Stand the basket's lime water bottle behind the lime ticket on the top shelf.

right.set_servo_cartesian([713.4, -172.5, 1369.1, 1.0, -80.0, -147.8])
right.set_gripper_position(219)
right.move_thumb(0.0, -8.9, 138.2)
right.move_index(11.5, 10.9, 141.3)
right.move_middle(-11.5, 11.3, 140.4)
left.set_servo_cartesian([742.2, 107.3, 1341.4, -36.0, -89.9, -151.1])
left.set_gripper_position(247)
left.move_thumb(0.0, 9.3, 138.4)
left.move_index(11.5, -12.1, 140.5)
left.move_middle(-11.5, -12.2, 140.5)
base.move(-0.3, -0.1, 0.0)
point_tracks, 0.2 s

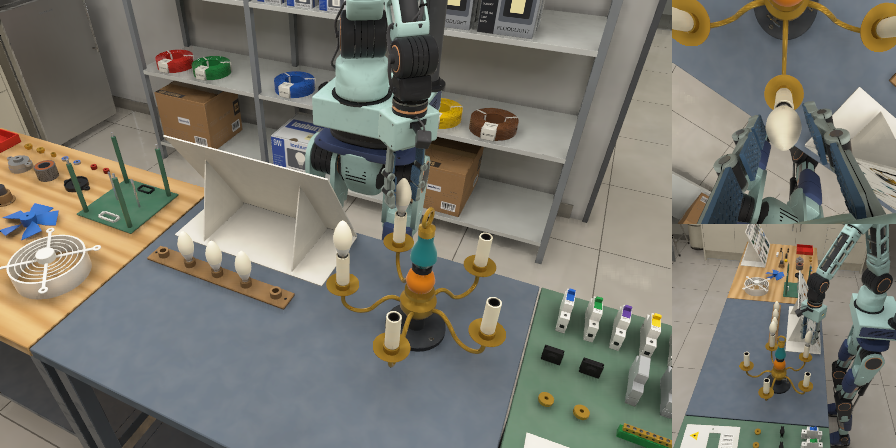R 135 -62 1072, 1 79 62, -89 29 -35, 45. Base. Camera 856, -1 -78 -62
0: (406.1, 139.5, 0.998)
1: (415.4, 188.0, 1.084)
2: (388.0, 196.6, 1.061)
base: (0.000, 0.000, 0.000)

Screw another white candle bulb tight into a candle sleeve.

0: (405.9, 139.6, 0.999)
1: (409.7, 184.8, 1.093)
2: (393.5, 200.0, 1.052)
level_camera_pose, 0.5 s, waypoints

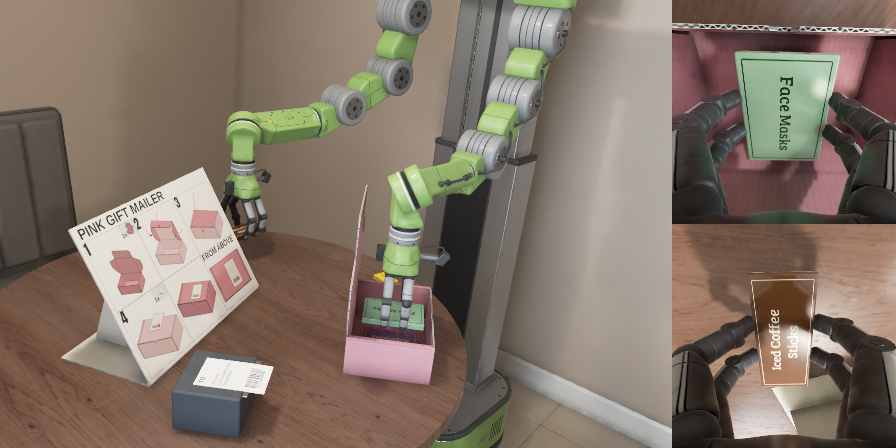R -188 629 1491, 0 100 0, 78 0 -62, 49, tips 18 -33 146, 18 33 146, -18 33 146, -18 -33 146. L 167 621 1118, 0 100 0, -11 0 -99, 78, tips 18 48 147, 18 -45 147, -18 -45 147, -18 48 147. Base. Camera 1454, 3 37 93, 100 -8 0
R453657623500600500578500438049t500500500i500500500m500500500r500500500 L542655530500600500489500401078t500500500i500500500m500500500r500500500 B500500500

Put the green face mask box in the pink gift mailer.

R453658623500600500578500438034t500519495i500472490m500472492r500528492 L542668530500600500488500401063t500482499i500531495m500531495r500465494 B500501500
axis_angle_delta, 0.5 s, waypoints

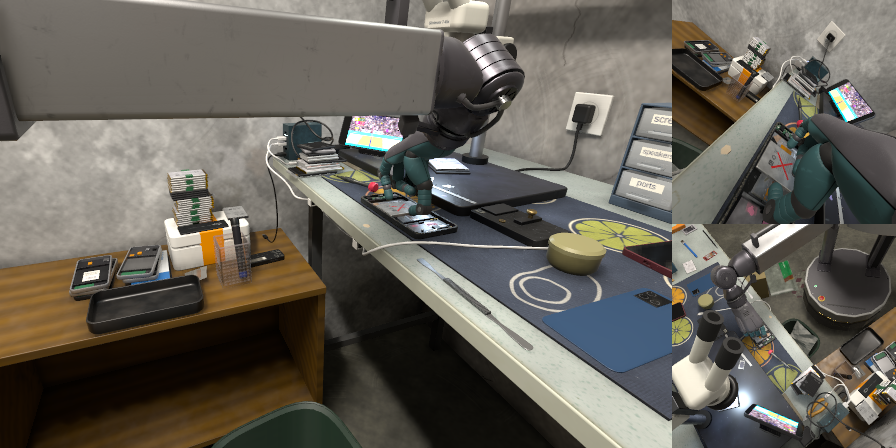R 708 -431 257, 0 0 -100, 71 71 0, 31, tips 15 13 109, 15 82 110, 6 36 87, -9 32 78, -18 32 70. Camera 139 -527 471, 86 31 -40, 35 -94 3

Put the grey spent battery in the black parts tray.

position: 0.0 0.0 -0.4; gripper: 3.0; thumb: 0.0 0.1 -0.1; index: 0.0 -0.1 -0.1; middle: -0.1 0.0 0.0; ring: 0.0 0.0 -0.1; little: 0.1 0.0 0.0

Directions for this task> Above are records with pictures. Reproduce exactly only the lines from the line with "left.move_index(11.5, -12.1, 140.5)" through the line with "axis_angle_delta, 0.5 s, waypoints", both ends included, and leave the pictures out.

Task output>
left.move_index(11.5, -12.1, 140.5)
left.move_middle(-11.5, -12.2, 140.5)
base.move(-0.3, -0.1, 0.0)
point_tracks, 0.2 s

R 135 -62 1072, 1 79 62, -89 29 -35, 45. Base. Camera 856, -1 -78 -62
0: (406.1, 139.5, 0.998)
1: (415.4, 188.0, 1.084)
2: (388.0, 196.6, 1.061)
base: (0.000, 0.000, 0.000)

Screw another white candle bulb tight into a candle sleeve.

0: (405.9, 139.6, 0.999)
1: (409.7, 184.8, 1.093)
2: (393.5, 200.0, 1.052)
level_camera_pose, 0.5 s, waypoints

R -188 629 1491, 0 100 0, 78 0 -62, 49, tips 18 -33 146, 18 33 146, -18 33 146, -18 -33 146. L 167 621 1118, 0 100 0, -11 0 -99, 78, tips 18 48 147, 18 -45 147, -18 -45 147, -18 48 147. Base. Camera 1454, 3 37 93, 100 -8 0
R453657623500600500578500438049t500500500i500500500m500500500r500500500 L542655530500600500489500401078t500500500i500500500m500500500r500500500 B500500500

Put the green face mask box in the pink gift mailer.

R453658623500600500578500438034t500519495i500472490m500472492r500528492 L542668530500600500488500401063t500482499i500531495m500531495r500465494 B500501500
axis_angle_delta, 0.5 s, waypoints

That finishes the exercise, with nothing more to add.